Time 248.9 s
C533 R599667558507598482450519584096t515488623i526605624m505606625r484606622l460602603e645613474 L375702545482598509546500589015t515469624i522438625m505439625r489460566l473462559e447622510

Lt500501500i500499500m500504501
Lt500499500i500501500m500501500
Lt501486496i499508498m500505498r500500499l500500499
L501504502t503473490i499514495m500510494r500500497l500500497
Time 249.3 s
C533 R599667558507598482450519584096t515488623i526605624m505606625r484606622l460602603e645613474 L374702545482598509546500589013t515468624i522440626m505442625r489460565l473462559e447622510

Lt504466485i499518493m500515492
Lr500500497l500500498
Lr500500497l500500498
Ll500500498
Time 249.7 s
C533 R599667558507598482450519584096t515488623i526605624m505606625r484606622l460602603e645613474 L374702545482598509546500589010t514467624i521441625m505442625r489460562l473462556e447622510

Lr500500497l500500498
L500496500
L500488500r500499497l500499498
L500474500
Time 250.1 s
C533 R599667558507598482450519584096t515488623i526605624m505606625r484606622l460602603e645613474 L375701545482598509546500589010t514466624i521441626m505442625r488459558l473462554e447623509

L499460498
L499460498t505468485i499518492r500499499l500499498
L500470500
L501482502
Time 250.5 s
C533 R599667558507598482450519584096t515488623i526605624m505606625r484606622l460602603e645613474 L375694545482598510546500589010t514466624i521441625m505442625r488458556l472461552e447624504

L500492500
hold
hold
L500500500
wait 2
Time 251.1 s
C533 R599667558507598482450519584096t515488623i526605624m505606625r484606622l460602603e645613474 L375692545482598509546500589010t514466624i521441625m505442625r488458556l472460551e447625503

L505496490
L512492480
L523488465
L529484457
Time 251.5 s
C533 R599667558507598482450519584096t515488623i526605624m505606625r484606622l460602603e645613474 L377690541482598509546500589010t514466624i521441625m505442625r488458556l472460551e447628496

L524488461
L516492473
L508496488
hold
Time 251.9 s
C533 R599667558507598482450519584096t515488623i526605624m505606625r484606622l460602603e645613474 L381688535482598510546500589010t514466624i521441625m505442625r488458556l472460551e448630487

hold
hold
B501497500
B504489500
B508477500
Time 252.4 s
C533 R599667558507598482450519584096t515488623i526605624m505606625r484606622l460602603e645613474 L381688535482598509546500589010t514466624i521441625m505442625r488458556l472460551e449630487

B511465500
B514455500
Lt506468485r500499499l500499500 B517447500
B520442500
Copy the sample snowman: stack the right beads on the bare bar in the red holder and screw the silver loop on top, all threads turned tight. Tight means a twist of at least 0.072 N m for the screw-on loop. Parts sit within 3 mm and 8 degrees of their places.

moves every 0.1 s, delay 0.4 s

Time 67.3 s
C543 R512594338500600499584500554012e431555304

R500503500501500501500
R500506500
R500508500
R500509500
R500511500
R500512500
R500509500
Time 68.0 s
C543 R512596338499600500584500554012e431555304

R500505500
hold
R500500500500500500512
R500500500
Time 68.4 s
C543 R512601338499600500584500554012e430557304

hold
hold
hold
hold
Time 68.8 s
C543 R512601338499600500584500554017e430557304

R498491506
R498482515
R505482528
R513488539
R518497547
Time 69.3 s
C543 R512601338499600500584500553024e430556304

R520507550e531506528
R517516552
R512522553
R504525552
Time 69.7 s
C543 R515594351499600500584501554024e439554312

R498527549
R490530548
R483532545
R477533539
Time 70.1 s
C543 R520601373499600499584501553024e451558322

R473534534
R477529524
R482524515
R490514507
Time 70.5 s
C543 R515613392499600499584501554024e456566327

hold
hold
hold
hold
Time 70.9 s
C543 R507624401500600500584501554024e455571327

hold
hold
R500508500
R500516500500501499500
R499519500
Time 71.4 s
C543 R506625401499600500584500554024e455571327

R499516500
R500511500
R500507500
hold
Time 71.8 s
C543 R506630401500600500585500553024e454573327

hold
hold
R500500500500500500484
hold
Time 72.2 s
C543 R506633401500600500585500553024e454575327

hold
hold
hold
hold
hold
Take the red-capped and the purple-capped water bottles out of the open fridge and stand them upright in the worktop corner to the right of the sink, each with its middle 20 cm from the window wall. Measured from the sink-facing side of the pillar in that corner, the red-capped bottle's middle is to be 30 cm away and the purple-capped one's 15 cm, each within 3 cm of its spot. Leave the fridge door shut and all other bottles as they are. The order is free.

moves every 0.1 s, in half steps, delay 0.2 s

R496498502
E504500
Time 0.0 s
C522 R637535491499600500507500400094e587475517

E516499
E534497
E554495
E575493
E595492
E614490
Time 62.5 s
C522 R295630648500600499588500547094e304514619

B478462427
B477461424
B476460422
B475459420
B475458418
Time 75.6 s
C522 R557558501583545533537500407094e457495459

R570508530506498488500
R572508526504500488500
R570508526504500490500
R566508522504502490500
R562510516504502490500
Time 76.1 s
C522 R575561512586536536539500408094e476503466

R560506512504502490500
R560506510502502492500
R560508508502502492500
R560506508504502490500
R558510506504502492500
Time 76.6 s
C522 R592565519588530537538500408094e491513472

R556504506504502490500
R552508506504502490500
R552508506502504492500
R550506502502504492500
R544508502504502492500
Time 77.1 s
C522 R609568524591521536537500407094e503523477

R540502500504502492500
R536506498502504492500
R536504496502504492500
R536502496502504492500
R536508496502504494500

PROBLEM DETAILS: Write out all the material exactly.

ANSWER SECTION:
Time 248.9 s
C533 R599667558507598482450519584096t515488623i526605624m505606625r484606622l460602603e645613474 L375702545482598509546500589015t515469624i522438625m505439625r489460566l473462559e447622510

Lt500501500i500499500m500504501
Lt500499500i500501500m500501500
Lt501486496i499508498m500505498r500500499l500500499
L501504502t503473490i499514495m500510494r500500497l500500497
Time 249.3 s
C533 R599667558507598482450519584096t515488623i526605624m505606625r484606622l460602603e645613474 L374702545482598509546500589013t515468624i522440626m505442625r489460565l473462559e447622510

Lt504466485i499518493m500515492
Lr500500497l500500498
Lr500500497l500500498
Ll500500498
Time 249.7 s
C533 R599667558507598482450519584096t515488623i526605624m505606625r484606622l460602603e645613474 L374702545482598509546500589010t514467624i521441625m505442625r489460562l473462556e447622510

Lr500500497l500500498
L500496500
L500488500r500499497l500499498
L500474500
Time 250.1 s
C533 R599667558507598482450519584096t515488623i526605624m505606625r484606622l460602603e645613474 L375701545482598509546500589010t514466624i521441626m505442625r488459558l473462554e447623509

L499460498
L499460498t505468485i499518492r500499499l500499498
L500470500
L501482502
Time 250.5 s
C533 R599667558507598482450519584096t515488623i526605624m505606625r484606622l460602603e645613474 L375694545482598510546500589010t514466624i521441625m505442625r488458556l472461552e447624504

L500492500
hold
hold
L500500500
wait 2
Time 251.1 s
C533 R599667558507598482450519584096t515488623i526605624m505606625r484606622l460602603e645613474 L375692545482598509546500589010t514466624i521441625m505442625r488458556l472460551e447625503

L505496490
L512492480
L523488465
L529484457
Time 251.5 s
C533 R599667558507598482450519584096t515488623i526605624m505606625r484606622l460602603e645613474 L377690541482598509546500589010t514466624i521441625m505442625r488458556l472460551e447628496

L524488461
L516492473
L508496488
hold
Time 251.9 s
C533 R599667558507598482450519584096t515488623i526605624m505606625r484606622l460602603e645613474 L381688535482598510546500589010t514466624i521441625m505442625r488458556l472460551e448630487

hold
hold
B501497500
B504489500
B508477500
Time 252.4 s
C533 R599667558507598482450519584096t515488623i526605624m505606625r484606622l460602603e645613474 L381688535482598509546500589010t514466624i521441625m505442625r488458556l472460551e449630487

B511465500
B514455500
Lt506468485r500499499l500499500 B517447500
B520442500
Copy the sample snowman: stack the right beads on the bare bar in the red holder and screw the silver loop on top, all threads turned tight. Tight means a twist of at least 0.072 N m for the screw-on loop. Parts sit within 3 mm and 8 degrees of their places.

moves every 0.1 s, delay 0.4 s

Time 67.3 s
C543 R512594338500600499584500554012e431555304

R500503500501500501500
R500506500
R500508500
R500509500
R500511500
R500512500
R500509500
Time 68.0 s
C543 R512596338499600500584500554012e431555304

R500505500
hold
R500500500500500500512
R500500500
Time 68.4 s
C543 R512601338499600500584500554012e430557304

hold
hold
hold
hold
Time 68.8 s
C543 R512601338499600500584500554017e430557304

R498491506
R498482515
R505482528
R513488539
R518497547
Time 69.3 s
C543 R512601338499600500584500553024e430556304

R520507550e531506528
R517516552
R512522553
R504525552
Time 69.7 s
C543 R515594351499600500584501554024e439554312

R498527549
R490530548
R483532545
R477533539
Time 70.1 s
C543 R520601373499600499584501553024e451558322

R473534534
R477529524
R482524515
R490514507
Time 70.5 s
C543 R515613392499600499584501554024e456566327

hold
hold
hold
hold
Time 70.9 s
C543 R507624401500600500584501554024e455571327

hold
hold
R500508500
R500516500500501499500
R499519500
Time 71.4 s
C543 R506625401499600500584500554024e455571327

R499516500
R500511500
R500507500
hold
Time 71.8 s
C543 R506630401500600500585500553024e454573327

hold
hold
R500500500500500500484
hold
Time 72.2 s
C543 R506633401500600500585500553024e454575327

hold
hold
hold
hold
hold
Take the red-capped and the purple-capped water bottles out of the open fridge and stand them upright in the worktop corner to the right of the sink, each with its middle 20 cm from the window wall. Measured from the sink-facing side of the pillar in that corner, the red-capped bottle's middle is to be 30 cm away and the purple-capped one's 15 cm, each within 3 cm of its spot. Leave the fridge door shut and all other bottles as they are. The order is free.

moves every 0.1 s, in half steps, delay 0.2 s

R496498502
E504500
Time 0.0 s
C522 R637535491499600500507500400094e587475517

E516499
E534497
E554495
E575493
E595492
E614490
Time 62.5 s
C522 R295630648500600499588500547094e304514619

B478462427
B477461424
B476460422
B475459420
B475458418
Time 75.6 s
C522 R557558501583545533537500407094e457495459

R570508530506498488500
R572508526504500488500
R570508526504500490500
R566508522504502490500
R562510516504502490500
Time 76.1 s
C522 R575561512586536536539500408094e476503466

R560506512504502490500
R560506510502502492500
R560508508502502492500
R560506508504502490500
R558510506504502492500
Time 76.6 s
C522 R592565519588530537538500408094e491513472

R556504506504502490500
R552508506504502490500
R552508506502504492500
R550506502502504492500
R544508502504502492500
Time 77.1 s
C522 R609568524591521536537500407094e503523477

R540502500504502492500
R536506498502504492500
R536504496502504492500
R536502496502504492500
R536508496502504494500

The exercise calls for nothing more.